Practically speaking, the most obvious strategic analogue for what the students are doing is the recent choices of House Republicans, who have also regularly threatened to shut down government unless their political rivals cede to their demands. It is not clear, to say the least, that this strategy has worked out for the GOP -- either materially or politically -- and there are some reasons to think it will be even less successful in this context.

For one, House Republicans had the "advantage" of genuinely not caring about all the suffering their chaos play was going to cause. That sociopathic lack of empathy may or may not characterize the student political leadership at Michigan; it is quite plausible to me that they will feel more pressure to back down if and when the consequences of their defunding start to actually land on their fellow students. And I should be clear that when I say this sort of strategy isn't "out-of-bounds", I mean that it doesn't break any formal rules. Obviously, one can still criticize it for how it hurts vulnerable student in order to (perhaps not even effectively!) make a predominantly symbolic statement about a war occurring thousands of miles away.

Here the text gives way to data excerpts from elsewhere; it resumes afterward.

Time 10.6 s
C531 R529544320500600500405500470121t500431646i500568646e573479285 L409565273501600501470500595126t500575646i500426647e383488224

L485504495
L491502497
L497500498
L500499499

For two, I don't see where the actual leverage over the university administration comes from. The tangible pain the Shut It Down caucus is proliferating falls almost entirely on the heads of students -- it doesn't (arguably in contrast to some of the protest activities) make the administration's life significantly more difficult. Faced with student frustration over, say, airport shuttles that have doubled in price, they can pretty easily lean back and say "we hear you, and the student council can release those funds any time it wants." Fairly or not, the comparative lack of democratic accountability for the administration compared to the student council means that any student frustration will probably be channeled towards the student council, since they're the ones who can be most easily ousted and they're the ones who are most obviously holding up distribution of the funds.

Indeed, the article suggests that there's already been some kind of side deal where the central campus will fund the frozen student activities, with the promise that the student government will pay them back later. On the one hand, this insulates the Shut It Down caucus from the consequences of their demands, perhaps making their protest more sustainable over the long-term. On the other hand, it also obviates the theoretical leverage they're trying to exploit (i.e., immiserating the campus), returning the "protest" to the level of the near-totally symbolic (for what it's worth, the Shut It Down leaders appear to be opposed to this deal -- they do not want the pain to be symbolic).

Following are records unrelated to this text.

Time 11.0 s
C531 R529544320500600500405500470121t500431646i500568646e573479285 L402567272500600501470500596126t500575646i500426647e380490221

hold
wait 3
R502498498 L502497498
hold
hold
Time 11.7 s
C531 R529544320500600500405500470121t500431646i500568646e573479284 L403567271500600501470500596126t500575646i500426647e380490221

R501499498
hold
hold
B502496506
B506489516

So on the whole, I'm skeptical that this strategy will work, and I think there is a solid chance -- particularly if the funding freezes actually are allowed to play out -- that there will be a substantial backlash against the Shut It Down caucus whenever the next elections are. But as "protests" go, this one is clearly one that is playing inside the rules of the game. In contrast to "shout downs" or violent disruptions or indefinite occupations of campus buildings, there is absolutely no question that students are permitted to run for and win elections in their student government and then decide to freeze their own budgets. I'm very interested to see how this plays out.